Being in the Donaghey Scholars Program fostered a love of learning in Burchfield that she carried throughout her education and career.

“The Donaghey Scholars Program had a core curriculum cohort, so that made for a supportive environment and a good group of friends that still exist today from that program,” Burchfield said. “Between our freshmen and sophomore year, we had the opportunity to study abroad. I spent six weeks in France, and that was one of the best experiences of my life. It’s one of the things I would never have been able to afford without the Donaghey Scholars Program. The program set me up for success and let me know that I could navigate the world of higher education, and that I loved being in an academic environment and loved learning.”

After graduating with a bachelor’s degree in English in 1989, Burchfield began working as a circulation assistant at the University of Arkansas for Medical Sciences (UAMS) library and then Bowen’s law library in 1990.
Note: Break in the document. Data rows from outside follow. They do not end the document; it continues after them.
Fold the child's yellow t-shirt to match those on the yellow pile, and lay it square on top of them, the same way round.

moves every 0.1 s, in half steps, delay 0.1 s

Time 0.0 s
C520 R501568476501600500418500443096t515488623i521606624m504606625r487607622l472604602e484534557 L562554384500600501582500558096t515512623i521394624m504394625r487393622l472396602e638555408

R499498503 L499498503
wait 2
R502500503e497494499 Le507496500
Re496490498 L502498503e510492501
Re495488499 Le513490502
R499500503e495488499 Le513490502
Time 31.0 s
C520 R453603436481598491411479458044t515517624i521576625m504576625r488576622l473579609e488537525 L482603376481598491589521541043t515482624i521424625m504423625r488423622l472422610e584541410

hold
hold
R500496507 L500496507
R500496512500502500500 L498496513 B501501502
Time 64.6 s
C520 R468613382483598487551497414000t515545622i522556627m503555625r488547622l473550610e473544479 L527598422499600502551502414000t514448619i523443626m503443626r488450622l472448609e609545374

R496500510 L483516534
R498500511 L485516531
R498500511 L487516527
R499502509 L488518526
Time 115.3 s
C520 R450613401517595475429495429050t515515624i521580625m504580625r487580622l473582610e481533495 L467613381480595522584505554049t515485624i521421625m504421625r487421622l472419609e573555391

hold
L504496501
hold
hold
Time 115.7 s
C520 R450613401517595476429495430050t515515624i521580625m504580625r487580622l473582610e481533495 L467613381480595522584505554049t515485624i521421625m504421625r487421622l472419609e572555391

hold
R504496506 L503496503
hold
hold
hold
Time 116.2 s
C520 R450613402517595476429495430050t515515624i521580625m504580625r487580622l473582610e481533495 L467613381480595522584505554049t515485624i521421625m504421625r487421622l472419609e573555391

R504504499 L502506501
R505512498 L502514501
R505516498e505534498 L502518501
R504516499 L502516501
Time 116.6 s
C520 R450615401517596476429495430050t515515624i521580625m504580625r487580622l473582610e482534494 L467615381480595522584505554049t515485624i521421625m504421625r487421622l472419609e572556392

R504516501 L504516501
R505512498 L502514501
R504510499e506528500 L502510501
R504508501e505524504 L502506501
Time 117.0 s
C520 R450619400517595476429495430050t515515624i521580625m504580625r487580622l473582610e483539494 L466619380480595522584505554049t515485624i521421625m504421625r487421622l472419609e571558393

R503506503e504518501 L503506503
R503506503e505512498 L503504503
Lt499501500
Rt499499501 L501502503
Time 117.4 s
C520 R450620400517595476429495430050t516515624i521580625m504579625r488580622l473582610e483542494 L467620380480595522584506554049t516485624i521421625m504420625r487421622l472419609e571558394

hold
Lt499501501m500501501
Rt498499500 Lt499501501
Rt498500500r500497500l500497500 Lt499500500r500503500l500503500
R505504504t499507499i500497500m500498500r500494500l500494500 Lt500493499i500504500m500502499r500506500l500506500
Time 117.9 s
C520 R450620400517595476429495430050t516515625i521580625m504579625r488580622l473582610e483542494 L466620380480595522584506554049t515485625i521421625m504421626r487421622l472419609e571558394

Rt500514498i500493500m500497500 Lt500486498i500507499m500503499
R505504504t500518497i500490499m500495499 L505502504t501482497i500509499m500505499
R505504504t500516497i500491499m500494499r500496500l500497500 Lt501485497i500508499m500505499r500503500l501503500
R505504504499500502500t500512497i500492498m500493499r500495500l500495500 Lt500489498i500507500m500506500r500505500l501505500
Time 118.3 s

“Within a few weeks, I realized that I wanted to be a law librarian,” she said. “It took a few years to make that happen, since there was no master’s degree program for librarians in Arkansas. I had the opportunity to participate in a distance program that offered a master’s degree program. Lynn Foster, who was director of the library at the time, let me work and earn comp time so I could do the six weeks of school required in the summer. The plan was to get my master’s degree and go straight into law school, but I got so exhausted that I took a few years off after receiving my MLS in 1996.”

By 2000, Burchfield was working as a professional law librarian in Bowen’s library and decided to pursue her law degree. She entered Bowen’s part-time law program and graduated in 2005.

“Bowen having a part-time program made all the difference,” she said. “I was a single mom, and I had a mortgage and other bills. I would not have stopped working and taken out loans to go to law school full-time. It opened up the opportunity for me that otherwise would not have been there.”

While she was in law school, Burchfield also found a second chance at love and married her husband, Mike, in 2005.

“I had been single since 1996, but my last semester of law school I found love and put off taking my bar exam and got married instead,” Burchfield said. “I was trying to fix him up with one of my friends. I started hosting all these activities so we could do things as a group, but it turned out he wasn’t interested in my friend.”

Burchfield’s daughter, Christina, followed in her mother’s footsteps and became a Trojan. She graduated from UA Little Rock with bachelor’s degrees in biology and English in 2017.

Burchfield earned her ultimate career goal in 2015 when she became director of the law library and an associate professor at Bowen.

“One of the reasons I decided to go to law school is I decided I wanted to be a director, and I wanted to teach legal research. That was one of my motivations for going. It was like a dream of mine coming true,” she said. “I know there are other first-generation students and working single parents who need an institution like UA Little Rock to make a difference in their lives.”